Decentralized Localization of Distributed Antenna Array Elements Using an Evolutionary Algorithm

Distributed phased arrays have recently garnered interest in applications such as satellite communications and high-resolution remote sensing. High-performance coherent distributed operations such as distributed beamforming are dependent on the ability to synchronize the spatio-electrical states of the elements in the array to the order of the operational wavelength, so that coherent signal summation can be achieved at any arbitrary target destination. In this paper, we address the fundamental challenge of precise distributed array element localization to enable coherent operation, even in complex environments where the array may not be capable of directly estimating all nodal link distances. We employ a two-way time transfer technique to synchronize the nodes of the array and perform internode ranging. We implement the classical multidimensional scaling algorithm to recover a decentralized array geometry from a set of range estimates. We also establish the incomplete set of range estimates as a multivariable non-convex optimization problem, and define the differential evolution algorithm which searches the solution space to complete the set of ranges. We experimentally demonstrate wireless localization using a spectrally-sparse pulsed two-tone waveform with 40 MHz tone separation in a laboratory environment, achieving a mean localization error vector magnitude of 0.82 mm in an environment with an average link SNR of 34 dB, theoretically supporting distributed beamforming operation up to 24.3 GHz.
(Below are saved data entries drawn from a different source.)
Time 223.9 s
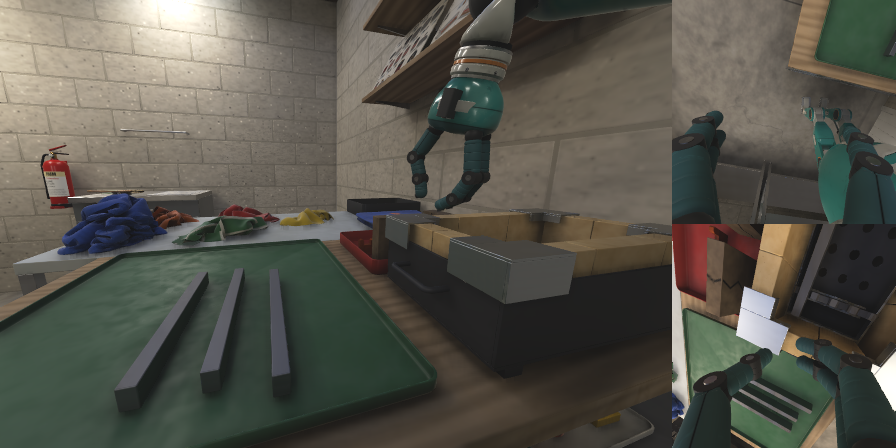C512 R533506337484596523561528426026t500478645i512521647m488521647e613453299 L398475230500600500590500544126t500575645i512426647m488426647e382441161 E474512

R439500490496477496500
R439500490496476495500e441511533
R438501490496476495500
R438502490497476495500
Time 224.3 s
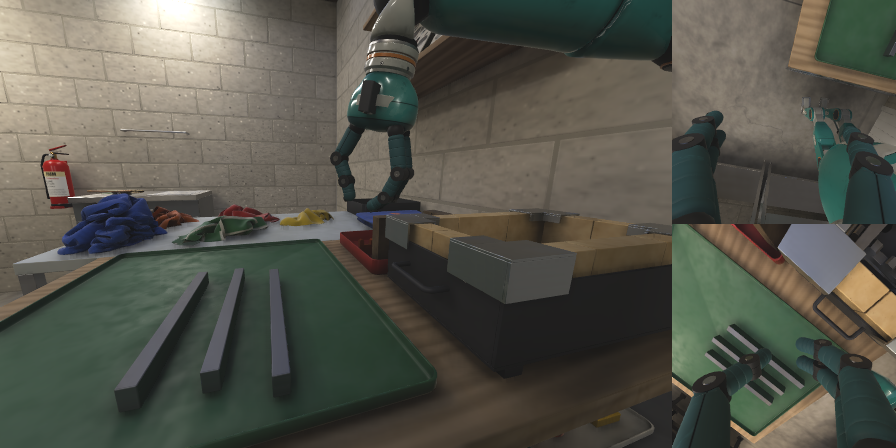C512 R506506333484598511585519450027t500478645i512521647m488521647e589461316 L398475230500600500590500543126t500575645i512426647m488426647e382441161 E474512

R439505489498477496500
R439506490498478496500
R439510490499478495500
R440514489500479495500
Multi-Objective Distributed Beamforming Using High-Accuracy Synchronization and Localization

We present a multi-node, multi-objective open-loop microwave distributed beamforming system based on high-accuracy wireless synchronization and localization. Distributed beamforming requires accurate coordination of the spatial and electrical states of the individual elements within the array to achieve and maintain coherent beamforming at intended destinations. Of the basic coordination aspects, time synchronization and localization of the elements are among the most critical to support beamforming of modulated waveforms to destinations in both the near-field and far-field of the array. In this work, we demonstrate multi-objective distributed beamforming from a three-node distributed phased array consisting of software-defined radios that leverages high-accuracy wireless time coordination for both time synchronization and two-dimensional localization of the elements. We use a spectrally-sparse two-tone waveform for high-accuracy inter-node range estimation combined with a linear-frequency modulated waveform to mitigate multipath interference. Localization is performed in a centralized format, where one node is designated as the origin and the remaining nodes build the array geometry relative to the origin, from which we obtain localization accuracy of less than 1 cm. We implement a near-field multi-objective beamformer based on the location estimates, which enables the simultaneous steering of a beam and a null to two receiving antennas. Multi-objective beamforming of pulsed waveforms at a carrier frequency of 2.1 GHz is demonstrated in cases where one of the nodes in the distributed antenna array is moved, and where the targets (the two receiving antennas) are moved.

Imageless Contraband Detection Using a Millimeter-Wave Dynamic Antenna Array via Spatial Fourier Domain Sampling

We demonstrate an imageless method of concealed contraband detection using a real-time 75 GHz rotationally dynamic antenna array. The array measures information in the two-dimensional Fourier domain and captures a set of samples that is sufficient for detecting concealed objects yet insufficient for generating full image, thereby preserving the privacy of screened subjects. The small set of Fourier samples contains sharp spatial frequency features in the Fourier domain which correspond to sharp edges of man-made objects such as handguns. We evaluate a set of classification methods: threshold-based, K-nearest neighbor, and support vector machine using radial basis function; all operating on arithmetic features directly extracted from the sampled Fourier-domain responses measured by a dynamically rotating millimeter-wave active interferometer. Noise transmitters are used to produce thermal-like radiation from scenes, enabling direct Fourier-domain sampling, while the rotational dynamics circularly sample the two-dimensional Fourier domain, capturing the sharp-edge induced responses. We experimentally demonstrate the detection of concealed metallic gun-shape object beneath clothing on a real person in a laboratory environment and achieved an accuracy and F1-score both at 0.986. The presented technique not only prevents image formation due to efficient Fourier-domain space sub-sampling but also requires only 211 ms from measurement to decision.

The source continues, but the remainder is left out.